What is the issue of select() using so much CPU power?

user180574 picture user180574 · Nov 2, 2013 · Viewed 7k times · Source

I am writing a network communication program using non-blocking sockets (C/C++) and select. The program is pretty big, so I cannot upload source code. In a very aggressive testing session, I use testing code to open and close both TCP and UDP frequently. It always ends up that one end does not respond and has CPU usage over 98 or 99%. Then I use gdb to attach. "bt" shows the following:

0x00007f1b71b59ac3 in __select_nocancel () at ../sysdeps/unix/syscall-template.S:82
82  ../sysdeps/unix/syscall-template.S: No such file or directory.
    in ../sysdeps/unix/syscall-template.S

What type of error could it be?

$ uname -a
Linux kiosk2 2.6.32-34-generic #77-Ubuntu SMP Tue Sep 13 19:39:17 UTC 2011 x86_64 GNU/Linux

Answer

Jeremy Friesner picture Jeremy Friesner · Nov 2, 2013

It's impossible to say without looking at the code, but often when a select-based loop starts spinning at ~100% CPU usage, it's because one or more of the sockets you told select() to watch are ready-for-read (and/or ready-for-write) so that select() returns right away instead of blocking... but then the code neglects to actually recv() (or send()) any data on that socket. After failing to read/write anything, your event loop would try to go back to sleep by calling select() again, but of course the socket's data (or buffer space, in the ready-for-write case) is still there waiting to be handled, so select() returns immediately again, the buggy code neglects to do the read (or write()) again, and around and around we go at top speed :)

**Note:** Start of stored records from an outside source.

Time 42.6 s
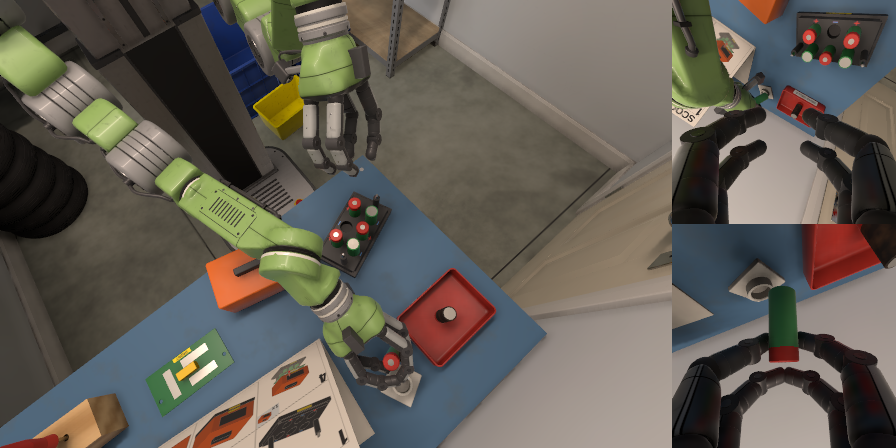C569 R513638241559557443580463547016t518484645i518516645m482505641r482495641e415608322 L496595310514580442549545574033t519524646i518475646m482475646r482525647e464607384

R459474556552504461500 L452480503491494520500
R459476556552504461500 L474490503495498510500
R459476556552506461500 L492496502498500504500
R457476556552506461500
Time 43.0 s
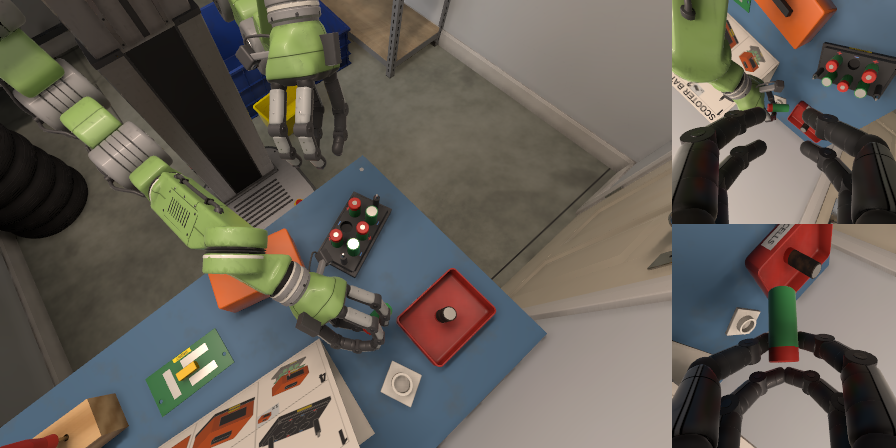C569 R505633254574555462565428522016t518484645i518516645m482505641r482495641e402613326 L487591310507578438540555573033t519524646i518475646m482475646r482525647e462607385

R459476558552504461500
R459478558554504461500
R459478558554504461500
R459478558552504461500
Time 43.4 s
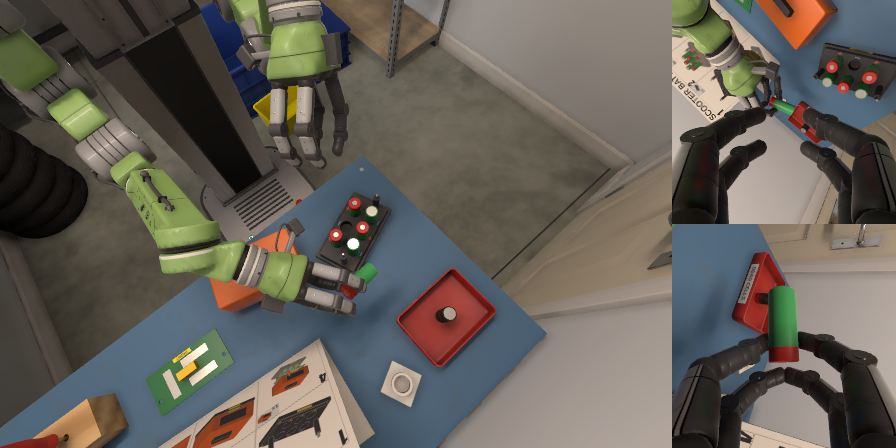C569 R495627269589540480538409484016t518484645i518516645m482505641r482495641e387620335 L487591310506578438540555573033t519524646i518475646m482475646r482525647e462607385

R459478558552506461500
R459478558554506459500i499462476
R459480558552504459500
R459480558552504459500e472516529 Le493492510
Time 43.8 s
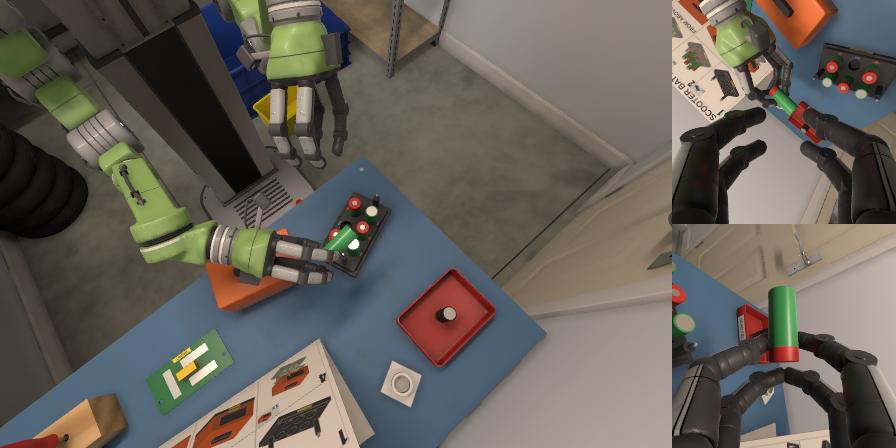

Another possibility would be that you are passing in a timeout value to select() that is either zero or near-zero, causing select() to return very quickly even when no sockets are ready-for-anything... that often happens when people forget to re-initialize the timeval struct before each call to select(). You need to re-initialize the timeval struct each time because some implementations of select() will modify it before returning.

My suggestion is to put some printf's (or your favorite equivalent) immediately before and immediately after your call to select(), and watch that output as you reproduce the fault. That will show you whether the spinning is happening inside of a single call to select(), or if something is causing select() to return immediately over and over again.